Anti-Krugman on free trade

Without intending to, I again came across an essay by Paul Krugman that I had first read 3 years ago,  in which he seeks to understand why anyone could be opposed to the claims of mainstream economics in favour of free trade, particuarly anyone intelligent and informed.   Unfortunately, Krugman fails at his self-appointed task, because he resorts to arguments which are essentially ad hominem attacks on the opponents of free trade theories.

In the context of the assessment of alternative public policies I view ad hominem arguments as invalid and irrational, a sign that a proponent cannot provide substantive justifications for his or her claims.  (Such personalist attacks are not necessarily invalid or irrational in all contexts.)  I believe economists do themselves and their profession a great disservice by dismissing arguments against free trade on the grounds of ignorance or insufficient intelligence, or any of the other ad hominem arguments Krugman uses.

There is a perfectly respectable intellectual argument, not based on ignorance, against Ricardo’s argument. This is that his theory ignores the single most important question in the debate, which is: Where does a comparative advantage come from? A national comparative advantage is almost never, despite what many free trade advocates seem to think, an act of God. It is almost always the result of human actions, witting or unwitting. The Republic of Korea (South Korea) has no “natural” reason to be a world-leading steel-producer or world-class large-ship-maker. But successive ROK Governments intended the nation to lead these industries, and the nation has in consequence succeeded in doing so: through direct government investment; through subsidies to Korean companies; through discriminatary trade practices against foreign companies; and through large-scale, concerted, long-term public and private pressure on private Korean companies to invest in particular ways, and not in other ways.

I note in passing that a strong national desire to establish an international lead in a particular commercial sector does not necessarily mean it will happen. Japan’s powerful Ministry of International Trade and Industry (MITI), when it existed, tried repeatedly to establish Japan as a global leader in avionics, electronics used in aircraft, without any success at all.

So, imagine you are a political leader of a country with an existing large-ship-building industry faced with rising Korean competition, for example the UK in 1980. Your chief economic advisor tells you that free trade is an unmitigated good, and that your markets should all be open, because the economic benefits outweigh the costs. These economic benefits may outweigh the associated costs or they may not in any particular case, and they may well fall differentially upon different stakeholders with different political power.  Even if the economic benefits outweigh the economic costs, the social cost-benefit analysis may be very different (eg, long-term unemployment; increased crime as a result of unemployment; the destruction of local communities; the dispersal or loss of a skills base; the loss of defence-related industries and companies; etc).
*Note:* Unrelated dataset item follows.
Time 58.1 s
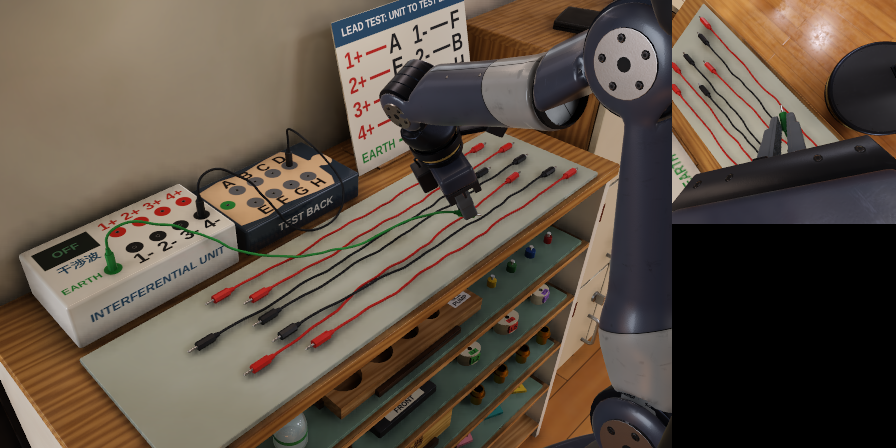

Whatever the cost-benefit outcomes, what really sticks in my craw is that the advice from economists is to do nothing to protect local industrial capabilities, so that others who have ignored such advice (eg, the Government of the ROK) should prosper.  You would think that, of all people, economists would have learnt some game theory!
The argument here is not between the ignorant and the wise, as Krugman seems to think, but between people with conflicting sets of values. My values tell me that economic theory should include discussions of political power, discussions of social, cultural and institutional structures, and discussions of the reasons for and the consequences of differing preferences over outcomes; most mainstream economists do not think these issues are part of economic theory.

To be called ignorant because I have different set of values to an economist is not only an insult, and not only disrespectful of my rights as a stakeholder in the society in which I live; it is also revealing of the vapidity of mainstream economics, busy building abstract theories which ignore all the most important questions.
Economists have heard these criticisms of free trade theory since at least the time of Marx. Is it recalcitrance or malfeasance that allows mainstream economists to write articles as if ignorant of such criticisms?